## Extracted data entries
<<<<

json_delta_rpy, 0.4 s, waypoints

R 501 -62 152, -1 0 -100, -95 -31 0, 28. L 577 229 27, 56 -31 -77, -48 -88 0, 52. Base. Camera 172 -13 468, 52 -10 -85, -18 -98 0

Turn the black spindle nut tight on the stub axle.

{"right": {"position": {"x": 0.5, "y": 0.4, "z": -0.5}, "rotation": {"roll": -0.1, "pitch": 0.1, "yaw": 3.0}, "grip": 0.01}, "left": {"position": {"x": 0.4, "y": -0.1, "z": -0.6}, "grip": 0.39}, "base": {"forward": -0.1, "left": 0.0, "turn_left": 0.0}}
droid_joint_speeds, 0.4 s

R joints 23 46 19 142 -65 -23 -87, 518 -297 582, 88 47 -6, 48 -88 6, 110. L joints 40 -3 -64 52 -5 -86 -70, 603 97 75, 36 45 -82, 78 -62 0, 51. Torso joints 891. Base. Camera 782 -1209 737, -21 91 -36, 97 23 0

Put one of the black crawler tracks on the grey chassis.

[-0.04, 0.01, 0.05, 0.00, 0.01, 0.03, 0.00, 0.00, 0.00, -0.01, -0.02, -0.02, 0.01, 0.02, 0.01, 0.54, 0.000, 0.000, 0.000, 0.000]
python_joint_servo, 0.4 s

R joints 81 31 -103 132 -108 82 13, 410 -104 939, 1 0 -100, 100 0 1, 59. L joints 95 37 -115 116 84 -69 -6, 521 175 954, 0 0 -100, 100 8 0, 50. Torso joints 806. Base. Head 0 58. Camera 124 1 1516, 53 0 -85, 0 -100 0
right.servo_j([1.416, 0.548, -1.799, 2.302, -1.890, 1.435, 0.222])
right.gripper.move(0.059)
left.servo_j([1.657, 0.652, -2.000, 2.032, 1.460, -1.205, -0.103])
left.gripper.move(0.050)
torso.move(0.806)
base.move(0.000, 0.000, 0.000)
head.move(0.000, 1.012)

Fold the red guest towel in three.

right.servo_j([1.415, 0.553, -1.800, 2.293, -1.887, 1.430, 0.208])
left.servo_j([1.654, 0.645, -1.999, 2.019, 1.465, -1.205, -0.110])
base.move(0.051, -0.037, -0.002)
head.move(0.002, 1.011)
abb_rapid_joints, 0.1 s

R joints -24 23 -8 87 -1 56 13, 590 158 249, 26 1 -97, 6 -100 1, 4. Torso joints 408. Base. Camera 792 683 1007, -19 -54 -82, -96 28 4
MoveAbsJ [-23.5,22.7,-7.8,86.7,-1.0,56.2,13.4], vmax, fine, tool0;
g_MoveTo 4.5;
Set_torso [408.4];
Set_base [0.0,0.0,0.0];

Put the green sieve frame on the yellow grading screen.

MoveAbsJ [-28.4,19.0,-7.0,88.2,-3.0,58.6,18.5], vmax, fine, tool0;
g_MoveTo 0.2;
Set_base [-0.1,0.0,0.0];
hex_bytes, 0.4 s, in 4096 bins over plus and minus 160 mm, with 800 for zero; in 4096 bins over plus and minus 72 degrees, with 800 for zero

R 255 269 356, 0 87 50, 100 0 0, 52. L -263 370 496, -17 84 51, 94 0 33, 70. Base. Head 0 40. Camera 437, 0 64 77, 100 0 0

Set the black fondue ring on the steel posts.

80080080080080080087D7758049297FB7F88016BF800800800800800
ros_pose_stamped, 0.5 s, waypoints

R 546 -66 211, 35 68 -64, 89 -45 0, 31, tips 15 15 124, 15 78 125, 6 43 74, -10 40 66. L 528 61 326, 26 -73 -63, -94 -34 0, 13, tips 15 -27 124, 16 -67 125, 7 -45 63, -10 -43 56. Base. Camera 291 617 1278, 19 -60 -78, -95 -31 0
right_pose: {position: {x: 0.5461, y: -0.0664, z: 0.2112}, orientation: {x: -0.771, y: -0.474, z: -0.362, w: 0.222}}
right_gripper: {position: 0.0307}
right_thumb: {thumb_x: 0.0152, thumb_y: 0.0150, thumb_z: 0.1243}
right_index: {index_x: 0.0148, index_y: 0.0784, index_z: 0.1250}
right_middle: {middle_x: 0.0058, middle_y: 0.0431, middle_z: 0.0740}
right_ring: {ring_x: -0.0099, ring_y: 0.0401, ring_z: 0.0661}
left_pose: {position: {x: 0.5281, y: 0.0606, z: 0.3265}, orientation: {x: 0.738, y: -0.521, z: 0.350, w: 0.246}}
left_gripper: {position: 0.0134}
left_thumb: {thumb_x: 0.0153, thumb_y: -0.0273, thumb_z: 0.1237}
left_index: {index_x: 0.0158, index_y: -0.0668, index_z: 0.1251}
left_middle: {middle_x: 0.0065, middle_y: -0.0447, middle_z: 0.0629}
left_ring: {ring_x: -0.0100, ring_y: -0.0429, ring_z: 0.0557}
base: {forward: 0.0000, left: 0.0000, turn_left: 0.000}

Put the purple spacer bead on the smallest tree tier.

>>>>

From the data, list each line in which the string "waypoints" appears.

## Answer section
json_delta_rpy, 0.4 s, waypoints
ros_pose_stamped, 0.5 s, waypoints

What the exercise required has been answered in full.